Public Health emergencies

  • 65% countries did not have the ability to provide expedited approval for medical countermeasures, such as vaccines and antiviral drugs, during a public health emergency.
  • 65% per cent of assessed countries had not published and implemented an overarching national public health emergency response plan for diseases with epidemic or pandemic potential.
  • Thus, the world was acutely vulnerable to health emergencies in the future.
  • These included pandemics that could be much more devastating than the novel coronavirus disease (COVID-19).


Dedicated Funds

  • Most countries, including high-income ones, have not made dedicated financial investments in strengthening epidemic or pandemic preparedness.
  • Close to 79 per cent of the 195 countries assessed had not allocated national funds within the past three years to improve their capacity to address epidemic threats.
  • Just two low-income countries have allocated funds.
  • Some 90 countries have not fulfilled their full financial contribution to the World Health Organization.


Health Work Force

  • Just one-fourth of the countries considered in the Index have published an updated health workforce strategy over the past five years to address the shortage of health work force.
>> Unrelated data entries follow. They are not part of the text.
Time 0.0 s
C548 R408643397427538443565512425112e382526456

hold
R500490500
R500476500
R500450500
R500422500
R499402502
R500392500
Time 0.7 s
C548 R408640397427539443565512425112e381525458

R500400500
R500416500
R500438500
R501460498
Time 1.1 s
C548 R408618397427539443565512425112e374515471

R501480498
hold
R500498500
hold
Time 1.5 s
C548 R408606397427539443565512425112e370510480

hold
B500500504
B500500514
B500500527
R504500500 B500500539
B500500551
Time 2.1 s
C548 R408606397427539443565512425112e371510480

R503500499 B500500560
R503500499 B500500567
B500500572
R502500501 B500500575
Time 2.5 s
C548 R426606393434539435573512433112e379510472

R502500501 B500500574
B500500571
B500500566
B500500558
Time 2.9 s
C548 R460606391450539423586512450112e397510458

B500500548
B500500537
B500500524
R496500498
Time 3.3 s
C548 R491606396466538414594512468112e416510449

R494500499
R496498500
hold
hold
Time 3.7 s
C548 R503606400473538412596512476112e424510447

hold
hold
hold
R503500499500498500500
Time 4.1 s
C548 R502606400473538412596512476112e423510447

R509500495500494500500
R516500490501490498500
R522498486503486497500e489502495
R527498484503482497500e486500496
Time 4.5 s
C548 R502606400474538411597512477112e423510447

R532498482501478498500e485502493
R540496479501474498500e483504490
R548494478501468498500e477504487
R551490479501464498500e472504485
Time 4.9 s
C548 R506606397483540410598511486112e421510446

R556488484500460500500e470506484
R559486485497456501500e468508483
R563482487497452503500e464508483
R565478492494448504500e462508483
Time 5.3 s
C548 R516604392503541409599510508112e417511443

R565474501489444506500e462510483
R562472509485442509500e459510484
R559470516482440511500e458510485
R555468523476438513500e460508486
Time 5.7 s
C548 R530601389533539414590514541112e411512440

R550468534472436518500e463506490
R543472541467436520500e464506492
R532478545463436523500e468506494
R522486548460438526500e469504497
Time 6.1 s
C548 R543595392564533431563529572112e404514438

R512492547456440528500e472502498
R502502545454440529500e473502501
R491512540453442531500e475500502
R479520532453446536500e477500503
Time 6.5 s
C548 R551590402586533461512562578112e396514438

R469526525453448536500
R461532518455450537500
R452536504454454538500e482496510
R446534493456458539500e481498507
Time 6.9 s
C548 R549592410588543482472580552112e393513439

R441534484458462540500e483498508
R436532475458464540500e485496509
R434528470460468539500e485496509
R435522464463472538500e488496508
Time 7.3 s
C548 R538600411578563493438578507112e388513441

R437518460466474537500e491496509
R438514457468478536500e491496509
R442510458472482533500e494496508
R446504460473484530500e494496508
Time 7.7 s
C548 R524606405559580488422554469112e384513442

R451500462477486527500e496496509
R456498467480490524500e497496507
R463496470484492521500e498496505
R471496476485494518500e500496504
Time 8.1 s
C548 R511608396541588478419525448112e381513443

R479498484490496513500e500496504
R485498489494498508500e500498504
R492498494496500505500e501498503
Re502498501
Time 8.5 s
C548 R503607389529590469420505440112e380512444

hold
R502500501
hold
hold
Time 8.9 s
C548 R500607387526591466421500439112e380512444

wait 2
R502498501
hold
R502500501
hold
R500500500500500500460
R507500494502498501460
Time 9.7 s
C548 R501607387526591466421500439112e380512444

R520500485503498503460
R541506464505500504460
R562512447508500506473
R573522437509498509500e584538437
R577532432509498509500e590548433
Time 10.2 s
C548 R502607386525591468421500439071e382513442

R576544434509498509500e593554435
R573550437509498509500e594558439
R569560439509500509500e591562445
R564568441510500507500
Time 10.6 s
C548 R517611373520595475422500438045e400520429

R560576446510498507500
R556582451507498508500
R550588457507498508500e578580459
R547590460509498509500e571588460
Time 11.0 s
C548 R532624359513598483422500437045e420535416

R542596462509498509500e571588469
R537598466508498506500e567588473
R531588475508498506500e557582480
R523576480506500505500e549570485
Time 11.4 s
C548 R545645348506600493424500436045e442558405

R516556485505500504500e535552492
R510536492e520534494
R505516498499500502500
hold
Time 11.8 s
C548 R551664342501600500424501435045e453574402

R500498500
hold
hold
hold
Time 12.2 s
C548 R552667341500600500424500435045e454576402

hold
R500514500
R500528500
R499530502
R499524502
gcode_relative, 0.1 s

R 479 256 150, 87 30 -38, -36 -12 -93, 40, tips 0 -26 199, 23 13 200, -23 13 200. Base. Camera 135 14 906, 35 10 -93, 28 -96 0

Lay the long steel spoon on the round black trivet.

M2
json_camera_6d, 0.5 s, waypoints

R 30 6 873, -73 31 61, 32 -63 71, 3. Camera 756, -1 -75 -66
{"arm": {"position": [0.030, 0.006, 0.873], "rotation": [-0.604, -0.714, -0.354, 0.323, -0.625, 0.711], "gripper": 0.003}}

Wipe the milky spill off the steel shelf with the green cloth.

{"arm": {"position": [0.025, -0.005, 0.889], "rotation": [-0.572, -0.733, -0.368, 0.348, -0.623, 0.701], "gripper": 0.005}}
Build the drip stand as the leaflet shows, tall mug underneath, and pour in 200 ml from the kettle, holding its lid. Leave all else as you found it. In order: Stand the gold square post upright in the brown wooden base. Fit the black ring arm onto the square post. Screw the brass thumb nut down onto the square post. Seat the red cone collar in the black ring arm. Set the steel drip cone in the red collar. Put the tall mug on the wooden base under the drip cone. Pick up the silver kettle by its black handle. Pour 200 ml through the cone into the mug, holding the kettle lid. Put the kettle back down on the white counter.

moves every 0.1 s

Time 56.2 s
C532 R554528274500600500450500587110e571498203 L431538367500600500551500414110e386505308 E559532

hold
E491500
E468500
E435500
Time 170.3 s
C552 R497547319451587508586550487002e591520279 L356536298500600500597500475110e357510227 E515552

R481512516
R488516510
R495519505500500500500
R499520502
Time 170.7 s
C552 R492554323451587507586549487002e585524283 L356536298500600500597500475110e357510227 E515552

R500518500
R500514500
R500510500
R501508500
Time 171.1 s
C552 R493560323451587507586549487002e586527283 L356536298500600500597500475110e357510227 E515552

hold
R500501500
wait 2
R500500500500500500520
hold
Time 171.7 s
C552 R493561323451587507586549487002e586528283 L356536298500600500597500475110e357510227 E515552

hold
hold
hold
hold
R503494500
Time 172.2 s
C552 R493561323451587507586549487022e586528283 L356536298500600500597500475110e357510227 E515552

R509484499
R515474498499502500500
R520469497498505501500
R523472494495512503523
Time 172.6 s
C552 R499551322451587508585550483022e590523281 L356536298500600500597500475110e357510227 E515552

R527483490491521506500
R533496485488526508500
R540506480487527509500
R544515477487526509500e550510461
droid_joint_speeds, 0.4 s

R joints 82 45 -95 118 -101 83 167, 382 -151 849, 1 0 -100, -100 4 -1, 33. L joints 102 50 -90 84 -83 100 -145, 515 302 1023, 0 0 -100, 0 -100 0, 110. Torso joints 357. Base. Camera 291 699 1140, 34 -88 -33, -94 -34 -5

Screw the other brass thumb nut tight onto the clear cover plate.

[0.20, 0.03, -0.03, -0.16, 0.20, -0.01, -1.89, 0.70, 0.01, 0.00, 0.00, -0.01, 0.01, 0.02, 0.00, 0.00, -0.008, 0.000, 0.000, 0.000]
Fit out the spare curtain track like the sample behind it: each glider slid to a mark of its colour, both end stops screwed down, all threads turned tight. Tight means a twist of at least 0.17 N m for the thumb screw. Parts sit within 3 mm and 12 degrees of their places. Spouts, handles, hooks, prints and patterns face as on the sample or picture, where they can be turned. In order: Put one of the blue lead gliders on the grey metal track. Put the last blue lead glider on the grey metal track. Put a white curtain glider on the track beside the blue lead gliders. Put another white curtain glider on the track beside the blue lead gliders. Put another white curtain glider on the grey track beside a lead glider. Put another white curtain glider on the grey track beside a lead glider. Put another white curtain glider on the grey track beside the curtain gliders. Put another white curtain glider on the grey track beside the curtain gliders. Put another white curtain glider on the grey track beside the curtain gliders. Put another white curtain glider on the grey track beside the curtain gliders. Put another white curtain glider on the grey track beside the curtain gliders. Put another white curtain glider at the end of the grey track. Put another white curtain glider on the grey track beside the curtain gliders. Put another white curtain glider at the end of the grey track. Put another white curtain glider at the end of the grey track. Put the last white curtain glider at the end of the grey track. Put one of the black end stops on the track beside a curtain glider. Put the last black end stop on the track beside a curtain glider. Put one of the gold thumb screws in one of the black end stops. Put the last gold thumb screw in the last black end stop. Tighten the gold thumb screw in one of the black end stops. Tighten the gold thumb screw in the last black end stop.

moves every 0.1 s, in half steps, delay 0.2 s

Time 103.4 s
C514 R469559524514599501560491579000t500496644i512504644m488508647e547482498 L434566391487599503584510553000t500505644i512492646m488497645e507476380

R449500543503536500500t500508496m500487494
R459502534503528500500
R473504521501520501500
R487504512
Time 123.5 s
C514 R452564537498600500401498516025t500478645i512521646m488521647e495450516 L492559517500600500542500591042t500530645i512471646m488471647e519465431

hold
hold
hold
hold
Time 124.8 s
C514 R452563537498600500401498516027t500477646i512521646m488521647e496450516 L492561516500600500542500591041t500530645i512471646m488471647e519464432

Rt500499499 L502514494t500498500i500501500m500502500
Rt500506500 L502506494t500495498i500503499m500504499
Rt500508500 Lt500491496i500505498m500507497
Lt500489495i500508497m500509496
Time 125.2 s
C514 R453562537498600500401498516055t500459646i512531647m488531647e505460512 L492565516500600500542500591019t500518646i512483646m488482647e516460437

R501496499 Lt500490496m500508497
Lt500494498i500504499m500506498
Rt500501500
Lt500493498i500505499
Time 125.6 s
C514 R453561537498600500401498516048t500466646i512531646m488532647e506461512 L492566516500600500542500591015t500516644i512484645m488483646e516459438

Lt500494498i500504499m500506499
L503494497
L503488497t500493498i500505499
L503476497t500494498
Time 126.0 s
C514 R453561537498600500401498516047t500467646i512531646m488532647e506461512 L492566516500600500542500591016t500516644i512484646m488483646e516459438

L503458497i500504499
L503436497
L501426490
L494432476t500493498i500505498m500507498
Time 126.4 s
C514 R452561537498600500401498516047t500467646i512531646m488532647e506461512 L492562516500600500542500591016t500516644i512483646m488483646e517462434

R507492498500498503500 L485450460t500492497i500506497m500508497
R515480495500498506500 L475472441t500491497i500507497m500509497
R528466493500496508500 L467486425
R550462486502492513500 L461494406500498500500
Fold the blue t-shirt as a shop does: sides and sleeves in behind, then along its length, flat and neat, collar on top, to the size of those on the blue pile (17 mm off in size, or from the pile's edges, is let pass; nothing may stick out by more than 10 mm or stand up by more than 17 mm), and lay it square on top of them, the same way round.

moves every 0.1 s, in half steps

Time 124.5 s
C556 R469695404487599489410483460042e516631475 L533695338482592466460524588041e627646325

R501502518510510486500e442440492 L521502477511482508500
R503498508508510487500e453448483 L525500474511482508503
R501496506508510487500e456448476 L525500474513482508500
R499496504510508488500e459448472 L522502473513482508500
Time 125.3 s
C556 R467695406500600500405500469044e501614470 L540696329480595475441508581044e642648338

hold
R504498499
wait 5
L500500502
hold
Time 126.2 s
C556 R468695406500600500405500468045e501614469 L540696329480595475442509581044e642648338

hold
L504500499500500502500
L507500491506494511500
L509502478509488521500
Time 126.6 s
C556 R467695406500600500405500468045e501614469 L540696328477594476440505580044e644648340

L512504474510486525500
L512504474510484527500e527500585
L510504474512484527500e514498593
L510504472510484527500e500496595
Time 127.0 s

Public Confidence in Government

  • A whopping 82 per cent of countries have low to moderate levels of public confidence in their government, according to the Index.


Risk Communication messages

  • The world’s performance on communicating the risk communication messages to people has also been very disappointing.
  • Over 71 per cent of the countries did not identify how risk communication messages would reach populations and sectors with different communication needs related to language, location and media reach.


Allocate health security funds

  • Countries should allocate health security funds in national budgets and conduct assessments, using the 2021 GHS Index as a reference to developing a national plan to identify their risks and fill gaps;


Role of International Organizations

  • International organizations should use the Index to identify countries most in need of additional support;


Private-Public partnership

  • The private sector should use the Index to look for opportunities to partner with governments;


New financing mechanisms

  • Philanthropies and funders should develop new financing mechanisms and use the Index to prioritize resources.